Meanwhile, Hana’s team in Israel was growing mouse embryo models in a similar way, as described in a paper in Cell that was published shortly before the paper by Zernicka-Goetz’s group. Hanna’s models were also made only from embryonic stem cells, some of which had been genetically induced to become TSCs and XEN cells. “The entire synthetic embryo filled with organs, including extra-embryonic membranes, can be generated starting with naïve pluripotent stem cells alone,” Hanna said.
Hannah’s embryo models, like those made by Zernicka-Goetz, went through all the early stages of expected development. After 8.5 days, they had a crude body shape, with a head, limb buds, a heart and other organs. Their bodies were attached to a pseudo-placenta made by TSC from a column of cells like an umbilical cord.
“These embryonic models recapitulate natural embryogenesis very well,” said Zernicka-Goetz. The main differences may be the consequences of the incorrect formation of the placenta, since it cannot contact a uterus. Imperfect signals from the defective placenta can impair the healthy growth of certain embryonic tissue structures.
Without a better substitute for a placenta, “it remains to be seen how much further these structures will evolve,” she said. That’s why she thinks the next big challenge will be getting embryo models to a stage of development that normally requires a placenta as an interface for the maternal and fetal circulatory blood systems. No one has yet found a way to do this in vitro, but she says her group is working on it.
Hanna admitted he was surprised by how well the embryo models continued to grow beyond gastrulation. But he added that after working on it for 12 years, “you’re excited and surprised at every milestone, but in a day or two you get used to it and take it for granted, and focus on the next goal.”
Jun Wu, a stem cell biologist at the University of Texas Southwestern Medical Center in Dallas, was also surprised that models of embryos made only from embryonic stem cells could get so far. “The fact that they can form embryo-like structures with clear early organogenesis suggests that we can obtain apparently functional tissues ex utero, based purely on stem cells,” he said.

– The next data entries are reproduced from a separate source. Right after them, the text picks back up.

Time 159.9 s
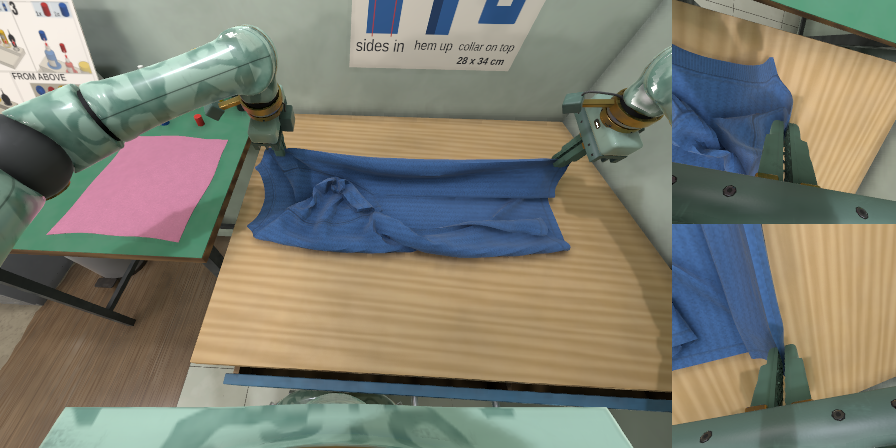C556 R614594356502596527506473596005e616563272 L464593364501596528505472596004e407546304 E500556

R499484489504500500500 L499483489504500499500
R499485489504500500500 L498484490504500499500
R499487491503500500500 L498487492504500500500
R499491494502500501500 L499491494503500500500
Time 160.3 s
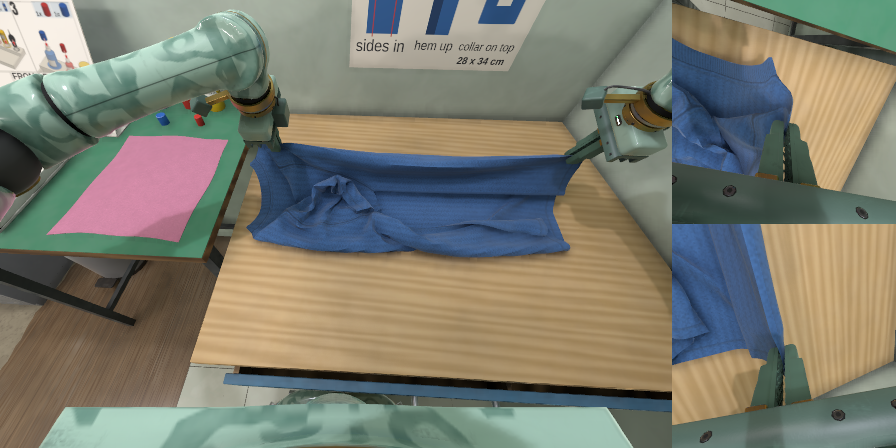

In a further wrinkle, it turns out that the embryo models don’t have to be grown from actual embryonic stem cells—that is, stem cells harvested from actual embryos. They can also be grown from mature cells taken from you or me and revert to a stem cell-like state. The possibility of such “renewal” of mature cell types was the revolutionary discovery of Japanese biologist Shinya Yamanaka, which won him a share of the Nobel Prize in Physiology or Medicine in 2012. Such reprogrammed cells are called induced pluripotent stem cells, and they are created by injecting mature cells (such as skin cells) with some of the key genes active in embryonic stem cells.
So far, induced pluripotent stem cells seem capable of doing almost everything that true embryonic stem cells can do, including growing into embryo-like structures in vitro. And this success seems to sever the last crucial connection between model embryos and real embryos: you don’t need an embryo to make them, which puts them largely outside existing regulations.
Growing organs in the laboratory
Even if the embryo models bear an uncanny resemblance to real embryos, they still have many shortcomings. Nicolas Rivron, a stem cell biologist and embryologist at the Institute of Molecular Biotechnology in Vienna, admits that “embryo models are rudimentary, imperfect, inefficient and do not have the ability to create a living organism.”
The failure rate for growing embryo models is very high: Less than 1 percent of the initial clusters of cells make it very far. Subtle abnormalities, mostly involving disproportionate organ sizes, often obliterate them, Hanna said. Wu believes more work is needed to understand the similarities to normal embryos and the differences that may explain why mouse embryo models have been unable to grow beyond 8.5 days.